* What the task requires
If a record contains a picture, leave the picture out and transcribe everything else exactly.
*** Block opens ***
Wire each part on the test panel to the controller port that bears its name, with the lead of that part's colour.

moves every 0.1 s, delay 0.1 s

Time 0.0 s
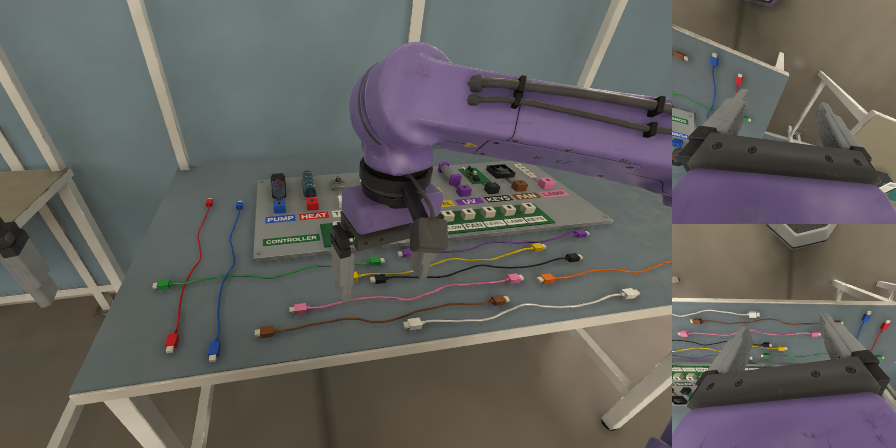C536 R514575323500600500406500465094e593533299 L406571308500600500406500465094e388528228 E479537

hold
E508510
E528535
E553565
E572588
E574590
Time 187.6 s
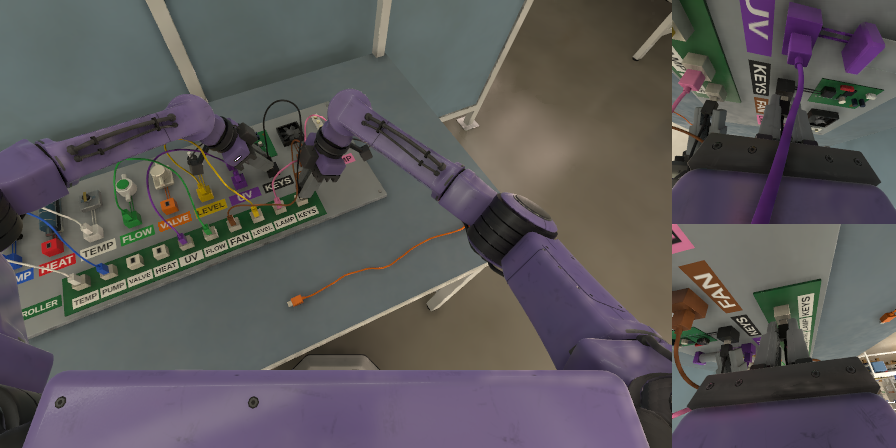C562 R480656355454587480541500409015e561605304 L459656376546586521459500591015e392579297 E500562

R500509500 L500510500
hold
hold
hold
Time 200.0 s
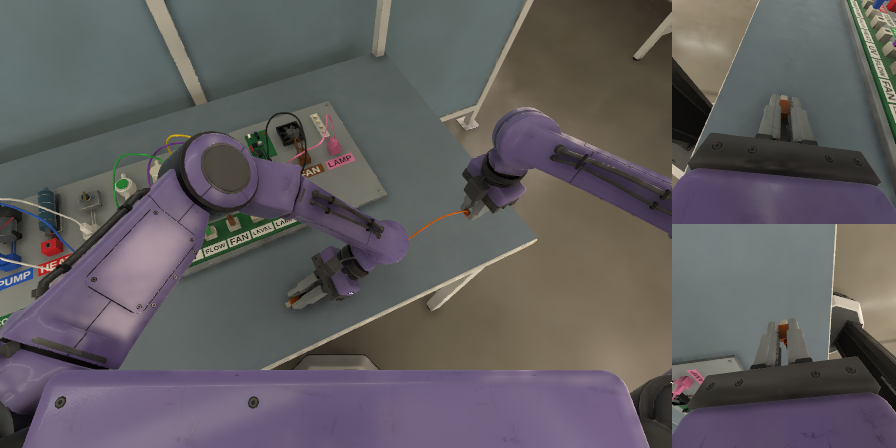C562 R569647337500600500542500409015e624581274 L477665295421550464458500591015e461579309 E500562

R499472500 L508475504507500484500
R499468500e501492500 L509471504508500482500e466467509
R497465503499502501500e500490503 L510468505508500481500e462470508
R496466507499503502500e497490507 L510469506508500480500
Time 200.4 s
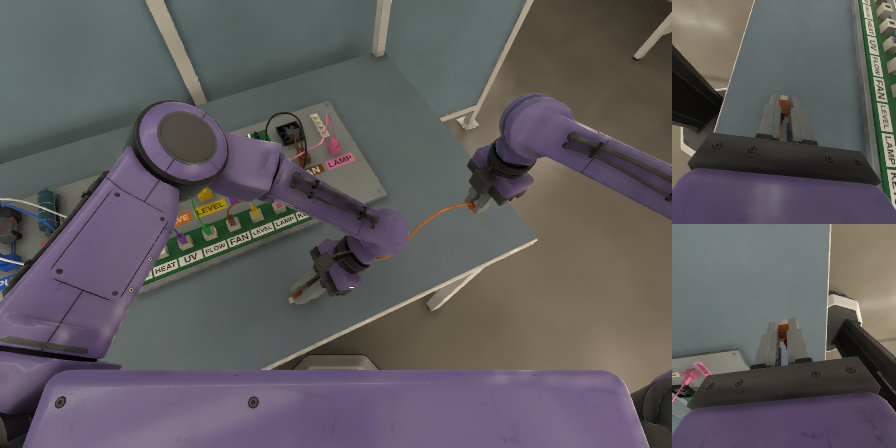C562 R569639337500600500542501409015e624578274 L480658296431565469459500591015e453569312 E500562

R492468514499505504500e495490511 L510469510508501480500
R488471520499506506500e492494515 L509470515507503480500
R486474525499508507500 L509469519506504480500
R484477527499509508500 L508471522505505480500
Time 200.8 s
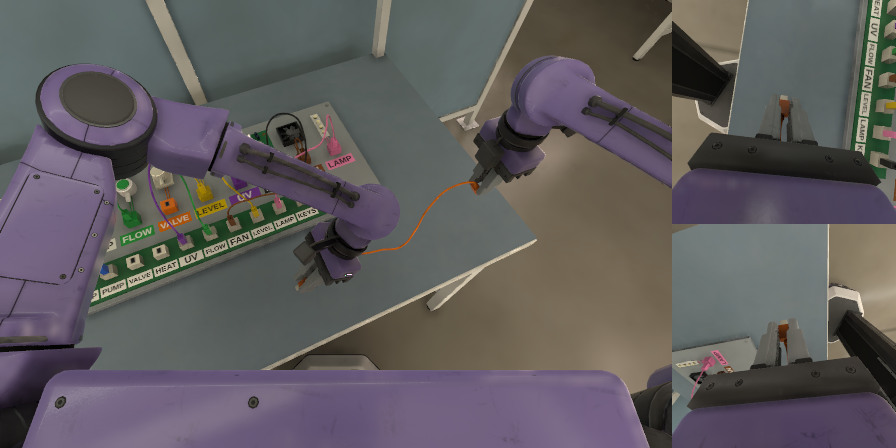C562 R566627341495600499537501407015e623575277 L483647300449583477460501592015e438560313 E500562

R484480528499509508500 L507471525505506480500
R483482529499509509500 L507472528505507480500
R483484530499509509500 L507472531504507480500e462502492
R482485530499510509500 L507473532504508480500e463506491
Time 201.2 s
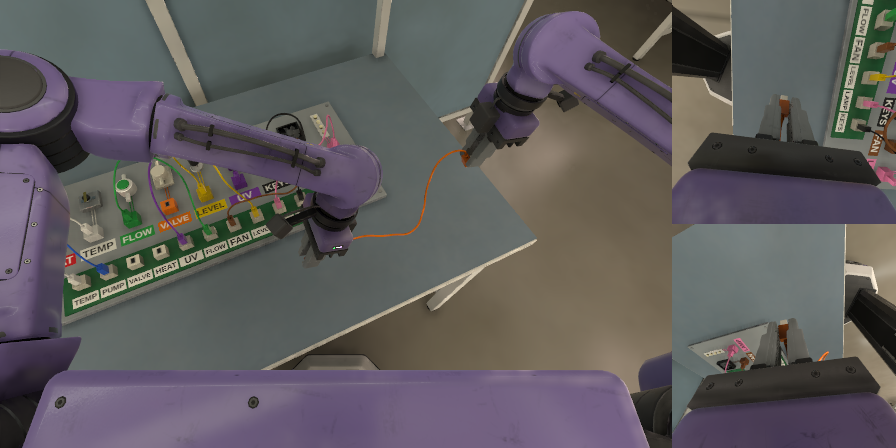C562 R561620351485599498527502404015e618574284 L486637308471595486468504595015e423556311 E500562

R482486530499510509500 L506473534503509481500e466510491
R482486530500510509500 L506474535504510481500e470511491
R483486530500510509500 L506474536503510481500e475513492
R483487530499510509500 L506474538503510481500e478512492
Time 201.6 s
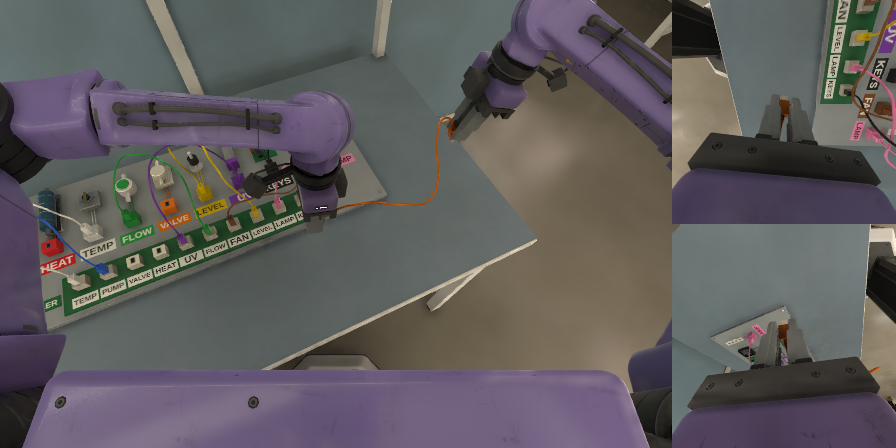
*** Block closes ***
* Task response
Wire each part on the test panel to the controller port that bears its name, with the lead of that part's colour.

moves every 0.1 s, delay 0.1 s

Time 0.0 s
C536 R514575323500600500406500465094e593533299 L406571308500600500406500465094e388528228 E479537

hold
E508510
E528535
E553565
E572588
E574590
Time 187.6 s
C562 R480656355454587480541500409015e561605304 L459656376546586521459500591015e392579297 E500562

R500509500 L500510500
hold
hold
hold
Time 200.0 s
C562 R569647337500600500542500409015e624581274 L477665295421550464458500591015e461579309 E500562

R499472500 L508475504507500484500
R499468500e501492500 L509471504508500482500e466467509
R497465503499502501500e500490503 L510468505508500481500e462470508
R496466507499503502500e497490507 L510469506508500480500
Time 200.4 s
C562 R569639337500600500542501409015e624578274 L480658296431565469459500591015e453569312 E500562

R492468514499505504500e495490511 L510469510508501480500
R488471520499506506500e492494515 L509470515507503480500
R486474525499508507500 L509469519506504480500
R484477527499509508500 L508471522505505480500
Time 200.8 s
C562 R566627341495600499537501407015e623575277 L483647300449583477460501592015e438560313 E500562

R484480528499509508500 L507471525505506480500
R483482529499509509500 L507472528505507480500
R483484530499509509500 L507472531504507480500e462502492
R482485530499510509500 L507473532504508480500e463506491
Time 201.2 s
C562 R561620351485599498527502404015e618574284 L486637308471595486468504595015e423556311 E500562

R482486530499510509500 L506473534503509481500e466510491
R482486530500510509500 L506474535504510481500e470511491
R483486530500510509500 L506474536503510481500e475513492
R483487530499510509500 L506474538503510481500e478512492
Time 201.6 s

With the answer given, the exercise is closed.